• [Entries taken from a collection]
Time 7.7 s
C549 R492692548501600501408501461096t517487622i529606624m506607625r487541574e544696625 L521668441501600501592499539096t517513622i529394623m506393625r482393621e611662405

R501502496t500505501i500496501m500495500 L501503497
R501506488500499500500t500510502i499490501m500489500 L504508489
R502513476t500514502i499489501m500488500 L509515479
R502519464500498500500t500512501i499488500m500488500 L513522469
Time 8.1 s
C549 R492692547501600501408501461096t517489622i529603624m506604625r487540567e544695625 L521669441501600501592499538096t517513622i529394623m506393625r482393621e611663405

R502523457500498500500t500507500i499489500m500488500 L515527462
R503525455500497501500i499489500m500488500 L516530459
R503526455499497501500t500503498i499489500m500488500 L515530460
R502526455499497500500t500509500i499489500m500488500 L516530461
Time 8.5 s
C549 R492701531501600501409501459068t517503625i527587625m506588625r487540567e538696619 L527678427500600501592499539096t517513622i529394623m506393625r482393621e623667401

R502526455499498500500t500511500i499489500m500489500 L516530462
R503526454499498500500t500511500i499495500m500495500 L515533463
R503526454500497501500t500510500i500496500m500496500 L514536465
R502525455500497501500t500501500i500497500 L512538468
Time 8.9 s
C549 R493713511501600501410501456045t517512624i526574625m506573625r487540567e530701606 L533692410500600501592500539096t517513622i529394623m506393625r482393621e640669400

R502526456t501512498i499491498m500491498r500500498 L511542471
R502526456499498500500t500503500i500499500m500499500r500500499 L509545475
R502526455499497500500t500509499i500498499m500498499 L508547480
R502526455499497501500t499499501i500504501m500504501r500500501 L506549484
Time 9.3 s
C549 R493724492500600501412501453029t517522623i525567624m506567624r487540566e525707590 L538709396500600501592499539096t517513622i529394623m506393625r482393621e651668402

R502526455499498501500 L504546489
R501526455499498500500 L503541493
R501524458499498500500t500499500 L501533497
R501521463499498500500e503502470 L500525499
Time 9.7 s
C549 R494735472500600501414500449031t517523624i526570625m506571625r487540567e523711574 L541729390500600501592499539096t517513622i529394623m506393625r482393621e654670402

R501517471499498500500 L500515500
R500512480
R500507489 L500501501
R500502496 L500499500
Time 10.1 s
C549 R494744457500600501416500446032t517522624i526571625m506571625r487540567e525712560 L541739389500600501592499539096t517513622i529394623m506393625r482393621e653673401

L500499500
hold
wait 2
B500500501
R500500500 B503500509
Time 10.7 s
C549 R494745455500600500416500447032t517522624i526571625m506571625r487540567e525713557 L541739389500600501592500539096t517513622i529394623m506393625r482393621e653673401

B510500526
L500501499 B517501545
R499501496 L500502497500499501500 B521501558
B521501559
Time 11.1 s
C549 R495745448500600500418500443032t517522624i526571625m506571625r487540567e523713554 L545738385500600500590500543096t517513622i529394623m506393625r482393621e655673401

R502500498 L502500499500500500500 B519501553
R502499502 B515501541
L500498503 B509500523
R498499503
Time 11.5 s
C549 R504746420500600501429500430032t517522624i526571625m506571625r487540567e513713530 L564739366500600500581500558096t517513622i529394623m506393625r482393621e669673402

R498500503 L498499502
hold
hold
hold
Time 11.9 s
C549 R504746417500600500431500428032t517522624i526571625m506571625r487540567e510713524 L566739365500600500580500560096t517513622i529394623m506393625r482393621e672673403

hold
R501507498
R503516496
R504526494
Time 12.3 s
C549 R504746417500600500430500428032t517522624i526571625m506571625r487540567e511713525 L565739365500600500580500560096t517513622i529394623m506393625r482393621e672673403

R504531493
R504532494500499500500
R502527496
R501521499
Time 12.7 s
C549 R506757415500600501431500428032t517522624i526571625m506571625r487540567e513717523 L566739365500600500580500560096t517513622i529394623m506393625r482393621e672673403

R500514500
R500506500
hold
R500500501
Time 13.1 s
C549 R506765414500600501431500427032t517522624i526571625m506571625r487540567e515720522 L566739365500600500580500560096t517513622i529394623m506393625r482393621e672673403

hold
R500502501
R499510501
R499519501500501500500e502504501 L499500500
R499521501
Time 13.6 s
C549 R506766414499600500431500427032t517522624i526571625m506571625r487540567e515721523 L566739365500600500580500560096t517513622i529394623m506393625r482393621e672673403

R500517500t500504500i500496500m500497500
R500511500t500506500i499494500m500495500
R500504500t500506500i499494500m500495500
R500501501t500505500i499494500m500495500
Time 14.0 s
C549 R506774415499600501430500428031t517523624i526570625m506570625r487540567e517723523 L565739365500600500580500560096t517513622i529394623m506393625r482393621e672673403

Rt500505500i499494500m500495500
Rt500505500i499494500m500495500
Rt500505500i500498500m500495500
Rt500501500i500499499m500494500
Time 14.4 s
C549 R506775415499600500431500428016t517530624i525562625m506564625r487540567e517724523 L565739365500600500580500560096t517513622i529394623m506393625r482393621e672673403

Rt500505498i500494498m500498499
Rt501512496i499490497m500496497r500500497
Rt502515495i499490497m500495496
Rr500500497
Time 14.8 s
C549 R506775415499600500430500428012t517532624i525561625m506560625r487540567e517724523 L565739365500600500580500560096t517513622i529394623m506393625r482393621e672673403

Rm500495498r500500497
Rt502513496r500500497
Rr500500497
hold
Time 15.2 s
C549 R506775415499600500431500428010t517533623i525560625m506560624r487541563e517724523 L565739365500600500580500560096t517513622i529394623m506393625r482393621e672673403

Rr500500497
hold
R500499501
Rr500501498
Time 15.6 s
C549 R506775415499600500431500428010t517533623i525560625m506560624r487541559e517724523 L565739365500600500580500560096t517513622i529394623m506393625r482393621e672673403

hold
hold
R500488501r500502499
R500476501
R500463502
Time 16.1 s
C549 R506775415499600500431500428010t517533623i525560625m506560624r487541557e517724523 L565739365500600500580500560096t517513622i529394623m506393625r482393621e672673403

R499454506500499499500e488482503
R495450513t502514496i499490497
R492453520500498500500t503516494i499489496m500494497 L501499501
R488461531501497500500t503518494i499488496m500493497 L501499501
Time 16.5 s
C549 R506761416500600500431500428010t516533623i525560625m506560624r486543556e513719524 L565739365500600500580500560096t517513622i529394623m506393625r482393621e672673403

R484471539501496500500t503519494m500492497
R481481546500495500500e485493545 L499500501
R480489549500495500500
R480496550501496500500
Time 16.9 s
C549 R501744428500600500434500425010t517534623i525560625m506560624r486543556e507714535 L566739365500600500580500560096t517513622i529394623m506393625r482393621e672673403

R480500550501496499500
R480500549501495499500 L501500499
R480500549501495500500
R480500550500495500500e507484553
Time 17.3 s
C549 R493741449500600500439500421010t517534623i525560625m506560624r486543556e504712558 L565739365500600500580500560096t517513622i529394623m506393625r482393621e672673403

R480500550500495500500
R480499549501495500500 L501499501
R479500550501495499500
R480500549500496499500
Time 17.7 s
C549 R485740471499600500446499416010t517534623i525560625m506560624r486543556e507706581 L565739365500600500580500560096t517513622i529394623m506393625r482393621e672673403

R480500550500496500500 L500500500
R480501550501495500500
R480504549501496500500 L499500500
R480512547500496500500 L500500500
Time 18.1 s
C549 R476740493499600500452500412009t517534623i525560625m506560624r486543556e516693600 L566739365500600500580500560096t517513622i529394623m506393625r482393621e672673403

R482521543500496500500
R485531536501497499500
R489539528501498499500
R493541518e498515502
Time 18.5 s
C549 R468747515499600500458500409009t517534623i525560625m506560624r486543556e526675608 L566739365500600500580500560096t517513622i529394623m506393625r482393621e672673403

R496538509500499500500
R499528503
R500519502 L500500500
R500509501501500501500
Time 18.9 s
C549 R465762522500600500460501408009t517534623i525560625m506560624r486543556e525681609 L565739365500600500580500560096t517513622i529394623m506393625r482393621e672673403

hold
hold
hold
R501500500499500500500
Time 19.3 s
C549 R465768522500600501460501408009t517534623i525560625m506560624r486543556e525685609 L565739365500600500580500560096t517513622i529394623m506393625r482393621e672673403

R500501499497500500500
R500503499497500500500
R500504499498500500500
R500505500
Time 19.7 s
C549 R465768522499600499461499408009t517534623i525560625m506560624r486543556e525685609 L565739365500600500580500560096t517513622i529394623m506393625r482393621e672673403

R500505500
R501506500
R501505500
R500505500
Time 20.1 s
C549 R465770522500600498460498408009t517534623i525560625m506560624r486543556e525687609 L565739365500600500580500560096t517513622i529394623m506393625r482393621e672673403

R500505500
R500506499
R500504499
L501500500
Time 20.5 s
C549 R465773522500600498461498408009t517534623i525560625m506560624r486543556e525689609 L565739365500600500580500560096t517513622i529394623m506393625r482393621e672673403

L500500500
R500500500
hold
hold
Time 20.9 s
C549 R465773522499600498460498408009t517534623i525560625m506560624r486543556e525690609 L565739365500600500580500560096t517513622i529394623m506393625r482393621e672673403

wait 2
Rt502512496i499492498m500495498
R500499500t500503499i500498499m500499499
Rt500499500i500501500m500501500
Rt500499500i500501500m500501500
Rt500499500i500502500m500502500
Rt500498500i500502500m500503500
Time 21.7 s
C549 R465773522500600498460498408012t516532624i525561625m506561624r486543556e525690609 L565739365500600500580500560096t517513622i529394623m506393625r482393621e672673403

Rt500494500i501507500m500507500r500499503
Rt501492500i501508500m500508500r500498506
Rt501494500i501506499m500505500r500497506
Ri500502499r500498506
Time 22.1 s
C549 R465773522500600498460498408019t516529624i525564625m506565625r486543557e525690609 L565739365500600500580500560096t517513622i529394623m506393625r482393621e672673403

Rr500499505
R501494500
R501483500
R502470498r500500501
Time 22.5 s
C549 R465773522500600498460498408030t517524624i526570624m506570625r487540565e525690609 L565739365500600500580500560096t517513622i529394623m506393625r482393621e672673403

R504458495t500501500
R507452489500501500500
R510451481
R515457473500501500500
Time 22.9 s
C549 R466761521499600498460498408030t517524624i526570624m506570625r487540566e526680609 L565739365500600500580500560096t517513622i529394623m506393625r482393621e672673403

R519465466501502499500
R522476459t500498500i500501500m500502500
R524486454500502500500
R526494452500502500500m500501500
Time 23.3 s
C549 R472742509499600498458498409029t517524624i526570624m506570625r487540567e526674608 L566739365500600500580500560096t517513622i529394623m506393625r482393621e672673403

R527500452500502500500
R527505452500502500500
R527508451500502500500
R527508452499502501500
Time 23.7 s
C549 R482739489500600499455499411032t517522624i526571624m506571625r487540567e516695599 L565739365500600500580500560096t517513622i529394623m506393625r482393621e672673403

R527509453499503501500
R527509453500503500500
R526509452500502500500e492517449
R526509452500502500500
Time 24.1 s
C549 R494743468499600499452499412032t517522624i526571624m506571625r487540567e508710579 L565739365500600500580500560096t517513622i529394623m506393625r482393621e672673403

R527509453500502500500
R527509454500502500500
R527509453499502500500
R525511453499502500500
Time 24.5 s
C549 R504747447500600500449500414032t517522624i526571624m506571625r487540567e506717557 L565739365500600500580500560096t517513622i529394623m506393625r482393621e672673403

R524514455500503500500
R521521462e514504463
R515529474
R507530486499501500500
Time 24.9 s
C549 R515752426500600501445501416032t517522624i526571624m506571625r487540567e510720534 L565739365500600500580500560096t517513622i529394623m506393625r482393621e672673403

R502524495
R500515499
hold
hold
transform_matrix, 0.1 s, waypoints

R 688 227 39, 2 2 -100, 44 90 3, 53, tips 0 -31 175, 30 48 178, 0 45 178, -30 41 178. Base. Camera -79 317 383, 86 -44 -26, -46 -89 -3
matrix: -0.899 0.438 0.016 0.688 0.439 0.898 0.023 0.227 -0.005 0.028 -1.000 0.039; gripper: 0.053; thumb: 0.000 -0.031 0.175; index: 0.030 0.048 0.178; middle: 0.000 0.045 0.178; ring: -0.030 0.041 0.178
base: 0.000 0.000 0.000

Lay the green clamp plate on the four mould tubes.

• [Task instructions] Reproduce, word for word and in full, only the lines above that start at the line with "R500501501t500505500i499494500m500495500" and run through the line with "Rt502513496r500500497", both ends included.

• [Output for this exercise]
R500501501t500505500i499494500m500495500
Time 14.0 s
C549 R506774415499600501430500428031t517523624i526570625m506570625r487540567e517723523 L565739365500600500580500560096t517513622i529394623m506393625r482393621e672673403

Rt500505500i499494500m500495500
Rt500505500i499494500m500495500
Rt500505500i500498500m500495500
Rt500501500i500499499m500494500
Time 14.4 s
C549 R506775415499600500431500428016t517530624i525562625m506564625r487540567e517724523 L565739365500600500580500560096t517513622i529394623m506393625r482393621e672673403

Rt500505498i500494498m500498499
Rt501512496i499490497m500496497r500500497
Rt502515495i499490497m500495496
Rr500500497
Time 14.8 s
C549 R506775415499600500430500428012t517532624i525561625m506560625r487540567e517724523 L565739365500600500580500560096t517513622i529394623m506393625r482393621e672673403

Rm500495498r500500497
Rt502513496r500500497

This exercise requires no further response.